The pacing is frenetic and the direction clumsy, making the progression of the central threat from a minor inconvenience into a continent-spanning catastrophe harder to buy than it ought to be. Off seeing the world in the luscious Capri, Italy a hapless Michael Bryce runs smack into Sonia Kincaid (Hayek); or, rather, a part of her body that the movie is keen on you noticing constantly smacks into him amidst a bullet-storm. Before long we’re linking up with Interpol, represented by an over-acting Frank Grillo (Point Blank; Captain America: The Winter Soldier) who coerces Michael and the violence-prone love-birds to work together to bring down a Greek terrorist hell-bent on sending Europe back to the Stone Age through some dark magic/tech wizardry stuff.
I will eventually get around to saying something positive for this is not a total wash, but Wife’s Bodyguard also suffers for its villain — this time, the confused nationality bordering on cartoonish. Gary Oldman is a Londoner but can sell you on a brutish Belarusian dictator. I don’t know in what universe a Spanish accent passes for a Greek accent, but here’s Antonio Banderas playing a terrorist named Aristotle Papadopoulos, anyway. As it turns out, Mr. Papadopoulos and Sonia have some history, which of course presents a roadblock for our heroes. And while we’re on backstory stuff, Morgan Freeman reminds us of his ability to play on either side of morality, and is capable of being more than just a lovable, 100% trustworthy, esteemed expert of some kind or loving family member. He’s quite good here playing father (of a sort) to Ryan Reynolds — his intro another you can file under the column of memorable moments.

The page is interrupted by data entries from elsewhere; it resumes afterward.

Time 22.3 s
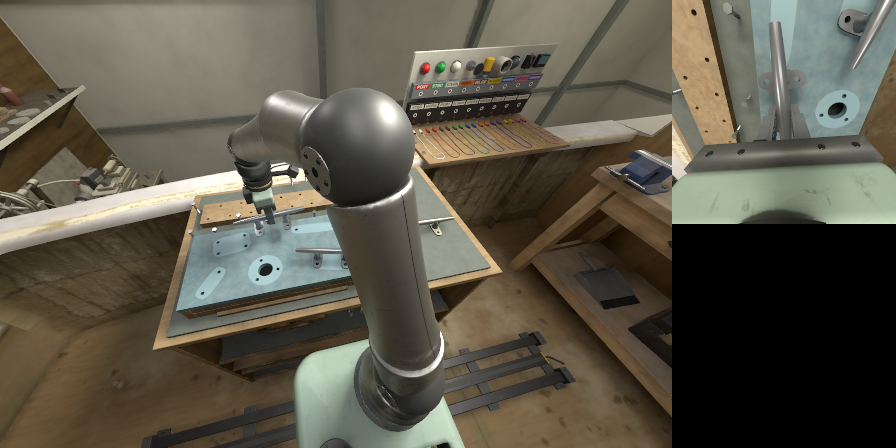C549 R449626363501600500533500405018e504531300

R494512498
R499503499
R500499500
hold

While pretty much everything about this follow-up is forceful, what remains natural and enjoyable is the love-hate relationship between Reynolds and Jackson. Third-wheeling alongside them is Hayek, whose characterization is both overly sexualized and overcompensatory in its crudeness. Beneath this unfortunate layer though lies a woman terrified of not living the life she wants. There’s poignance — and sweetness — in her desire to have a baby with her murderous sugardaddy and in Darius’ explanation as to what’s really going on in that department. Wife’s Bodyguard so often lacks for these quieter, more relatable moments that you end up holding on to them for all they’re worth when they do happen.
The Hitman’s Bodyguard wasn’t the caliber movie one expects to get sequelized but when you have bankable stars like Reynolds and Jackson all bets are off. It could have used one, sure, but it really needed to be better than this.

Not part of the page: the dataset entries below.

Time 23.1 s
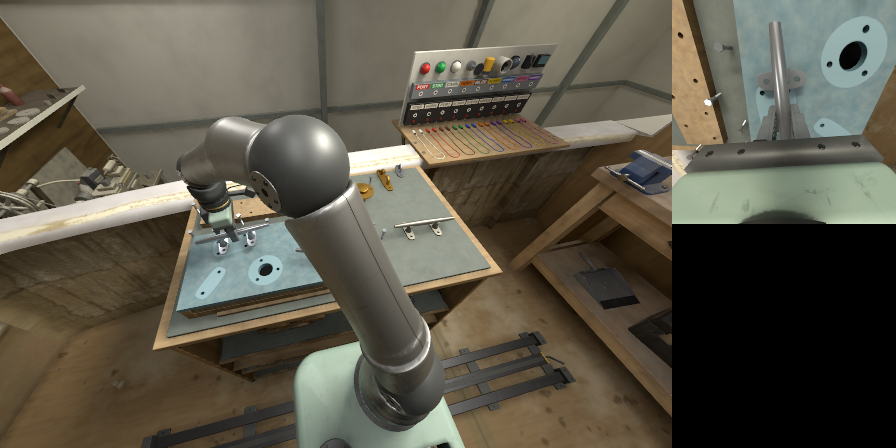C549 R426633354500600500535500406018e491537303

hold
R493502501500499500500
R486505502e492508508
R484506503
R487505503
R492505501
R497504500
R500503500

Moral of the Story: Man, if they just dialed down the slapstick-level comedy here Hitman’s Wife’s Bodyguard would be a movie I could more easily get along with. It is unfortunate that in this case a sequel just means “go bigger and crazier than last time,” and not in a Fast and the Furious kind of way, but rather in the performances — a decision that effectively turns already heightened characters into straight caricatures.
Running Time: 100 mins.
Quoted: “Now, get off my trash. You’re a stain on my legacy.”